Nel dettaglio, le tappe prevedono: autopsia per accertare eventuali cause naturali (ad esempio un malore improvviso) che spieghino la sbandata; perizia cinematico-dinamica con misurazioni sul campo e simulazioni; estrazione dati dal sistema elettronico dell’auto (se presente) e dalla centralina airbag; rilievo completo della segnaletica e dello stato manutentivo; acquisizione delle testimonianze chiave con riscontri oggettivi. Ogni numero—metri, gradi, km/h, millisecondi—entra in un modello che deve reggere al contraddittorio.

Esiti dei test e riservatezza

Come prassi, al conducente vengono effettuati test alcolemici e tossicologici. Al momento non risultano comunicazioni ufficiali sugli esiti. È un punto che spesso alimenta illazioni, ma in questa fase la riservatezza tutela indagine e persone. Allo stesso modo, l’eventuale consulenza di parte della difesa tenderà a ricostruire in modo granulare i margini di evitabilità, anche valutando tempi umani di reazione compatibili con un evento improvviso.

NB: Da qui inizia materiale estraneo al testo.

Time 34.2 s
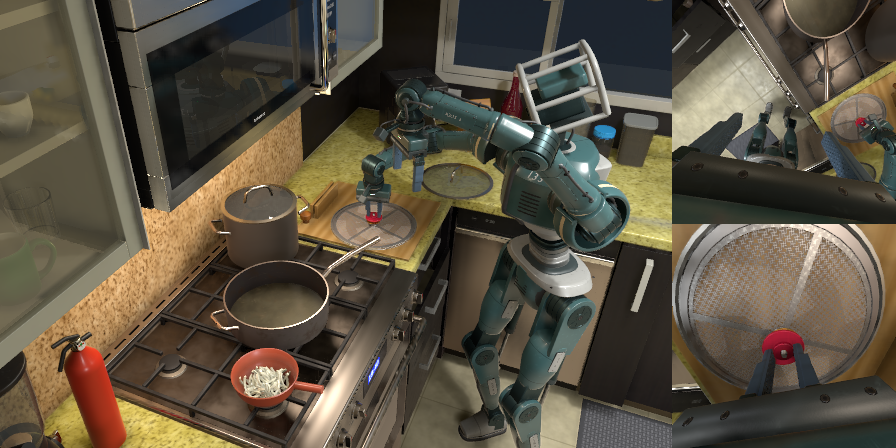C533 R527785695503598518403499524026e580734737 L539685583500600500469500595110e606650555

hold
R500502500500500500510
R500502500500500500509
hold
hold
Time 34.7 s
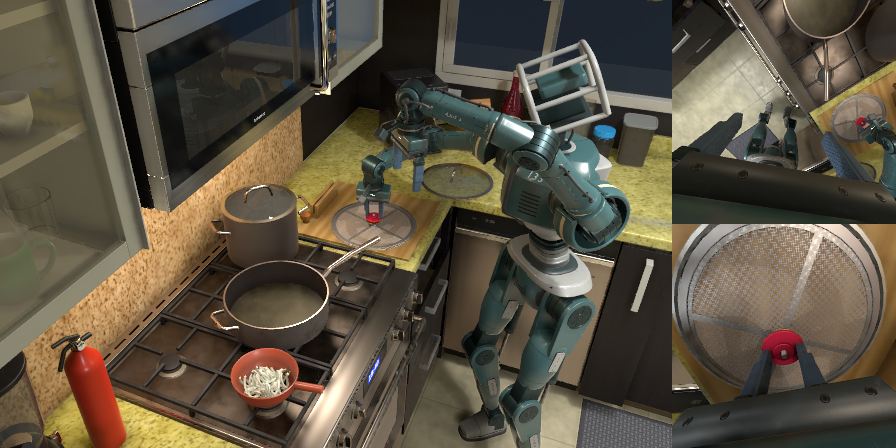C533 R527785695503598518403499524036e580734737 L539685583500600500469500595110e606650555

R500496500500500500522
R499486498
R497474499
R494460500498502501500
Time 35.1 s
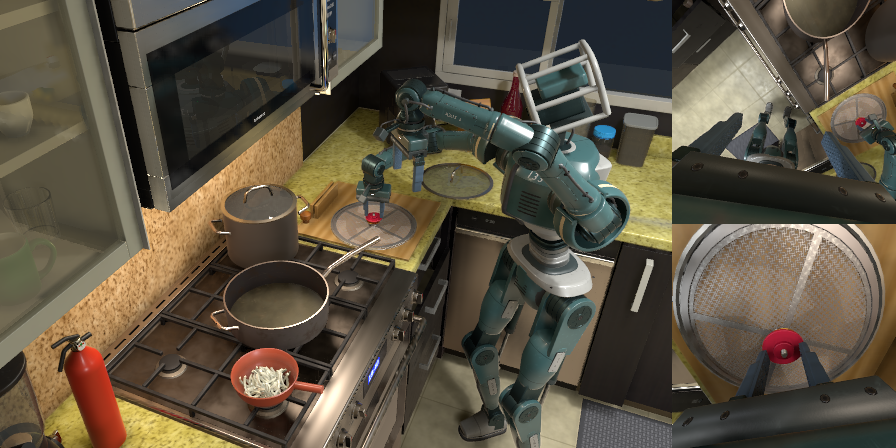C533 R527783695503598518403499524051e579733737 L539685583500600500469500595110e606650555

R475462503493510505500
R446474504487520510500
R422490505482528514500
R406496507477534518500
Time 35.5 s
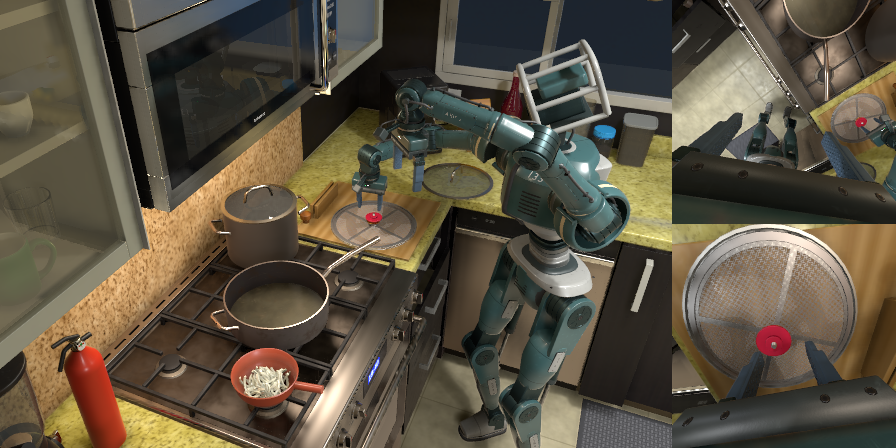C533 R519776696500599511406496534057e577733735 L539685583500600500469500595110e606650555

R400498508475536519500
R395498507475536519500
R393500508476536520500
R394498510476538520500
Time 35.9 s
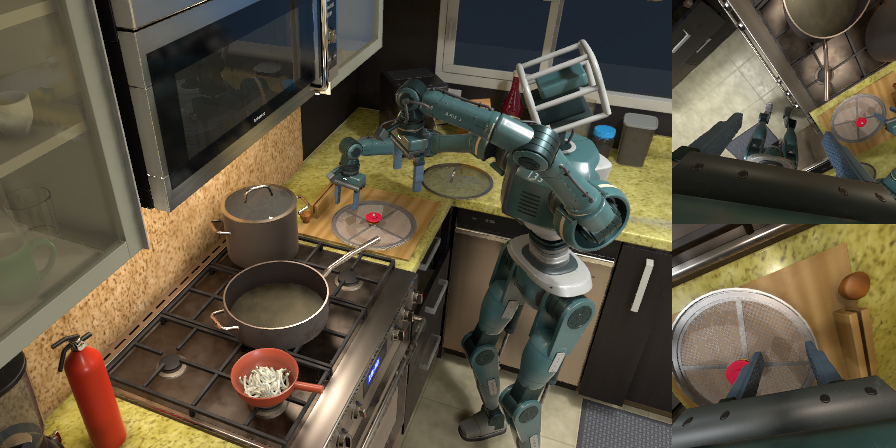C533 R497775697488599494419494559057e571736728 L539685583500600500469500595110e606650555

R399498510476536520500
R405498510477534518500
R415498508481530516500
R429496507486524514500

Le verifiche tecniche: velocità, minuti, centimetri

Le perizie di incidentologia stradale lavorano su tre piani: cinematica dell’impatto, dinamica pre-urto, biomeccanica degli esiti. La cinematica si affida al rilievo delle posizioni finali, alla deformazione dei corpi, alle tracce sull’asfalto. La dinamica ricostruisce accelerazioni, frenate, scarti, uso dei pedali, eventuale sterzata. La biomeccanica valuta compatibilità tra lesioni e modalità d’urto. Nel caso di Fenegrò, il punto di contatto rispetto al margine della ciclabile dirà moltissimo: se l’urto è avvenuto oltre la linea di separazione con una penetrazione profonda della carrozzina in corsia, i tempi di reazione si accorciano fino quasi ad azzerarsi; se invece il contatto è a ridosso del margine, diventano decisive la velocità del veicolo e la distanza laterale mantenuta.

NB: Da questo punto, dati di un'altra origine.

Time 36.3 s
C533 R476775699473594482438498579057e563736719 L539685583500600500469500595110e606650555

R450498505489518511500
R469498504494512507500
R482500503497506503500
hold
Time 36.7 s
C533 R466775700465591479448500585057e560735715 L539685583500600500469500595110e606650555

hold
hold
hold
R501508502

Un passaggio tecnico spesso frainteso è la lettura delle tracce di frenata sulle auto moderne con ABS e sistemi di frenata automatica: l’assenza di segni “classici” non significa assenza di decelerazione, che può essere rilevata dai dati elettronici di bordo. L’eventuale attivazione dell’AEB (se presente) e i tempi di pre-carica dell’impianto frenante possono offrire un quadro molto fine su quando il sistema ha “visto” l’ostacolo e come ha reagito, in parallelo o meno all’azione del conducente.

Il ruolo possibile del malore

L’ipotesi malore—ventilata nelle primissime ore—non è un dettaglio: inquadra la causalità dell’evento. Se gli esami istologici dovessero confermare una perdita di coscienza, il nesso causale tra condotta di guida e decesso potrebbe risultare attenuato, spostando il baricentro sulle condizioni imprevedibili della vittima. Non sarebbe automaticamente una scriminante totale: resterebbero da valutare velocità e distanze. Ma cambia molto. Al contrario, se l’autopsia non rilevasse fattori interni, gli inquirenti guarderebbero con più forza alle condizioni esterne (urti precedenti, buche, ostacoli, vibrazioni, errori di guida, improvviso cedimento meccanico della carrozzina).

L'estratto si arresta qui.